They have to find him ... but how?
A former member of an elite military special forces unit, Leo Bailey can handle anything life throws at him. Except maybe approaching a certain gorgeous, purple mohawk-wearing, heavily pierced artist. Not without his three eye-rolling wingmen along to push him in the right direction.
One look at the mouthwateringly muscled, military buzzcut-sporting man with the endearing blush, and Vincent Noland is in love. Or at least in lust. Love comes later. Then marriage ... and sweet, adorable Oscar.
Life is perfect -- the stuff of fairy tale happily ever afters -- except for Arthur Fletcher, whose unsettling reactions to them threaten to upset the happy balance of their lives. But it isn’t Arthur who throws their lives into turmoil.
A freak event causes Oscar to go missing and leaves both men frantic to rescue their son. As they piece together the clues, they discover that Oscar isn’t somewhere. He’s somewhen. And Arthur Fletcher holds the key -- or rather the glass beads -- to their one chance of finding Oscar.
Will Leo’s training, Vinnie’s determination, and Arthur’s knowledge help them find Oscar, or is the little boy doomed to spend the rest of his life at the mercy of a primitive civilization? Could there be a third possibility?
They reached the quivering wall of air and rushed through it to the sound of the old woman on the bench screaming as their shoes found purchase on the park’s pervious rubber pathway, and they surged forward ... then tumbled headlong onto the surface as the counterweight they’d been pulling vanished.
Leo grunted as his forearms scraped along the path. He stared uncomprehendingly at the stroller’s handlebar, still clutched in one hand. The handlebar and about six inches of pole on either side ending with a clean cut.
Leo gaped, unblinking and breathing heavily, at the path behind them. The wavering air ... it was gone. The air was normal.
The woman hadn’t stopped screaming. Vinnie was panting -- hyperventilating? -- and snatching at bits of light green fabric that matched the stroller’s canopy.
“Oscar?” Leo’s voice came out in a squeak. Louder, he repeated, “Oscar?” He sat up and scanned the area. An unrelenting hand clutched his heart. Squeezed it. Squelched it. Liquified it. Oscar was gone. The entire stroller, other than the handlebar, was ... gone.
Leo shoved his sunglasses to the top of his head. His breath caught in his throat, and he looked around again. He shouted, “Oscar!”

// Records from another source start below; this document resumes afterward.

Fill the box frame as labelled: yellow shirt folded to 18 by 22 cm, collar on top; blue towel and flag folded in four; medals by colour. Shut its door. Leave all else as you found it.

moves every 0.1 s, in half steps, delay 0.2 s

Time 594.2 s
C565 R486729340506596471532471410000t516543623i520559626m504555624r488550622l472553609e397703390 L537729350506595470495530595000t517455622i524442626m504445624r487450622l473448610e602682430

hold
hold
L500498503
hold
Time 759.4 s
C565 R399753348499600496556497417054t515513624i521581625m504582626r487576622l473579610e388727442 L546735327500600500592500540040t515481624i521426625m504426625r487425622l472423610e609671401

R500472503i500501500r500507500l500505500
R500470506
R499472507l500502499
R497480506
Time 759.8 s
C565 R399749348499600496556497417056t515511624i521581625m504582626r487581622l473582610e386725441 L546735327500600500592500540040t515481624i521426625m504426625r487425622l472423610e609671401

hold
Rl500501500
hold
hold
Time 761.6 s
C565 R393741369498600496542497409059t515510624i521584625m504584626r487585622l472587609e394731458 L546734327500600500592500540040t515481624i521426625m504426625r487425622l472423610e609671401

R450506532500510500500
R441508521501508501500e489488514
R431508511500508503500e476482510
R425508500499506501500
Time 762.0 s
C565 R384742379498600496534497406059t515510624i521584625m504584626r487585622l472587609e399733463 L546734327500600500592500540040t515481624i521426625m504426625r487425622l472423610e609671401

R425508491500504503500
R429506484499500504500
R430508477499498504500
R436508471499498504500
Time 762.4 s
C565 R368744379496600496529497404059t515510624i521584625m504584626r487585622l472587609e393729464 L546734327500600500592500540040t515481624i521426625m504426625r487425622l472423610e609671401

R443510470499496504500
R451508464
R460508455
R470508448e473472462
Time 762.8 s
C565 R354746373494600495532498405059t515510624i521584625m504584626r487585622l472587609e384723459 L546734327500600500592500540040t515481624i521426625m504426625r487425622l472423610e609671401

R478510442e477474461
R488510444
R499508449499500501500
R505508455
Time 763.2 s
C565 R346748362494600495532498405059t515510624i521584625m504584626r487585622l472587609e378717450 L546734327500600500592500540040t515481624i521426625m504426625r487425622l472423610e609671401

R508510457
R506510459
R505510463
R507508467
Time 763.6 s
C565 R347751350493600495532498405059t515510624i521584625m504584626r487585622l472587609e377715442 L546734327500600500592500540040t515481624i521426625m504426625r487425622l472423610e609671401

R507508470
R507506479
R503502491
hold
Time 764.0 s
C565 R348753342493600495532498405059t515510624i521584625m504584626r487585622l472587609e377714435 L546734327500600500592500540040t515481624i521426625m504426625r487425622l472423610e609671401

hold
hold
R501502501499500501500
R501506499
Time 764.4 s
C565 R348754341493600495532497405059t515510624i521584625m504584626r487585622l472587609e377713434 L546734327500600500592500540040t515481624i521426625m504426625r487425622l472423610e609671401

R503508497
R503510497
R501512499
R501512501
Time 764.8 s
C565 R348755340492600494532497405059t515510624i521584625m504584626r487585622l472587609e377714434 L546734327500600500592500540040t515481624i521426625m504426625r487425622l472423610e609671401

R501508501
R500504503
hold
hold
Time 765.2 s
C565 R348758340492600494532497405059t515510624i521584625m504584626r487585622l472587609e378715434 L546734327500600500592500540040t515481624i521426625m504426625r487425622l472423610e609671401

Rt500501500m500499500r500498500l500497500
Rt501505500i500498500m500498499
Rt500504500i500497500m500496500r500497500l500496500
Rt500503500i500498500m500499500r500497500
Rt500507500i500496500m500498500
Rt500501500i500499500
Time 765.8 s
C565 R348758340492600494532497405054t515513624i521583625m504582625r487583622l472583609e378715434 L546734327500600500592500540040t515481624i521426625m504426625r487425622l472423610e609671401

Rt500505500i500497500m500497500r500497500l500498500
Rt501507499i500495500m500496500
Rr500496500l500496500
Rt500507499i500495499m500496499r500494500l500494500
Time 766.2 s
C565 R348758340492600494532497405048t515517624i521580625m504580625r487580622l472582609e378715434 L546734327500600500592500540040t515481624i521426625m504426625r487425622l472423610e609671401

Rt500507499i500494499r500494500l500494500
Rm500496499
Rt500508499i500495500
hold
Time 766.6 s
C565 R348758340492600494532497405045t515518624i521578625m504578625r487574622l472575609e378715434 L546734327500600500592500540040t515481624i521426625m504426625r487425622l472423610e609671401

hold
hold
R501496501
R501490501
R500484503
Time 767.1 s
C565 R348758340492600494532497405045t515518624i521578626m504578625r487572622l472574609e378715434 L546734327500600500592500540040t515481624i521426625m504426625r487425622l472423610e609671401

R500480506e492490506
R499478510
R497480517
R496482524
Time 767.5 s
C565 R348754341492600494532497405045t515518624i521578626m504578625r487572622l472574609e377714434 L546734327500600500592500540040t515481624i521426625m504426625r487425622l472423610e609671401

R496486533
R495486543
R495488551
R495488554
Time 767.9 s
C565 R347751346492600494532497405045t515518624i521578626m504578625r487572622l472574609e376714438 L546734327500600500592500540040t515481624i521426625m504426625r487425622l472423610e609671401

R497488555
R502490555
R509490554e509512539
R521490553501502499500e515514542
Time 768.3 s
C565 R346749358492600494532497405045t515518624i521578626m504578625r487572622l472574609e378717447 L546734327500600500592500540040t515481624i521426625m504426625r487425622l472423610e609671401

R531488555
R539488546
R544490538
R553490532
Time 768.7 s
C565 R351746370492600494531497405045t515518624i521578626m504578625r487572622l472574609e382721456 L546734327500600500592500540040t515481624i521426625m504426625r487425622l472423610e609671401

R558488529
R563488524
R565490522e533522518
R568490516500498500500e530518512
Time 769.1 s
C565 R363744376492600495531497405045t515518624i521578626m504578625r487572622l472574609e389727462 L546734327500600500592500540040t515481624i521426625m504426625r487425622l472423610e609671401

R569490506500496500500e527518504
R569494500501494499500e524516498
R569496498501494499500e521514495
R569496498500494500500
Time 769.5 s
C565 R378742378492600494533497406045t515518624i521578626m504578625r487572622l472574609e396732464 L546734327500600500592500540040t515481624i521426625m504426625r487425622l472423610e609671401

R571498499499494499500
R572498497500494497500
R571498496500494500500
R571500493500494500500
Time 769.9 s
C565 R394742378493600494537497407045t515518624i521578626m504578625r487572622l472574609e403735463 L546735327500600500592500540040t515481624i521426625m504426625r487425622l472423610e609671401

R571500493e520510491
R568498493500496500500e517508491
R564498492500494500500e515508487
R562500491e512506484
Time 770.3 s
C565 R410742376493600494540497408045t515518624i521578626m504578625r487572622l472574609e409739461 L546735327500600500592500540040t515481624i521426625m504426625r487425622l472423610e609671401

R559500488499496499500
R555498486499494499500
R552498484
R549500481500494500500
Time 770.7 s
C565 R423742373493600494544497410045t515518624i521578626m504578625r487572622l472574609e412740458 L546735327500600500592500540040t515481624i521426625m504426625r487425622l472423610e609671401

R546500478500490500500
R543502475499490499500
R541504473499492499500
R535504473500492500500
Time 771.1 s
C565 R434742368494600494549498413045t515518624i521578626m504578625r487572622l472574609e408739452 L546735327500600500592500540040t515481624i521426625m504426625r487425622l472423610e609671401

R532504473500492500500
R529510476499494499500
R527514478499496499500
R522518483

“No, no, no, no ...” Vinnie chanted as he stumbled to his feet and spun around, fruitlessly looking everywhere ... anywhere. He snatched another bit of green fabric floating on the air. “No, no, no, no ... this isn’t happening.”
“Oscar!” Leo yelled again. His stomach lurched, threatening to heave because their actions were pointless. Wherever they’d been, that’s where Oscar still was. The portal had snapped shut, cutting them off, but every cell in Leo’s body screamed in denial of this reality. “Oscaaaaar!”
The woman stopped shrieking but sucked in rattling breaths behind her hands that now covered her face. Behind them on the path, voices broke through Leo’s focus.
“Oh, my God, did you see that?”
“What the hell just happened?”
“They just disappeared ... into ... thin air.”
“What happened to the kid?”
“Somebody call 9-1-1!”
In the field, the people who’d been kicking soccer balls had stilled and were staring, wide-eyed.
Vinnie crumpled to the ground, hugged his knees to his chest, bits of green fabric clutched in his hands, and rocked. Leo barely heard Vinnie’s words as they tore his heart in two. “No, no, no, no ...”
Leo doubled over and retched. He’d failed Oscar. He’d failed Vinnie. He’d failed. Utterly and completely failed.
He hadn’t cried since middle school, but a garbled sob escaped him now. He dragged a forearm across his mouth and turned back toward where the wavy air had been. “Oscaaaaar!”
“Where did it go?” Vinnie choked on a rattling sob of his own. “Where did it go? We’ve got to go back and get him! Where did it go?”
Leo lifted his face to the sky. “Oscaaaaar!”
The faintest of echoes was the only answer to Leo’s agonized plea.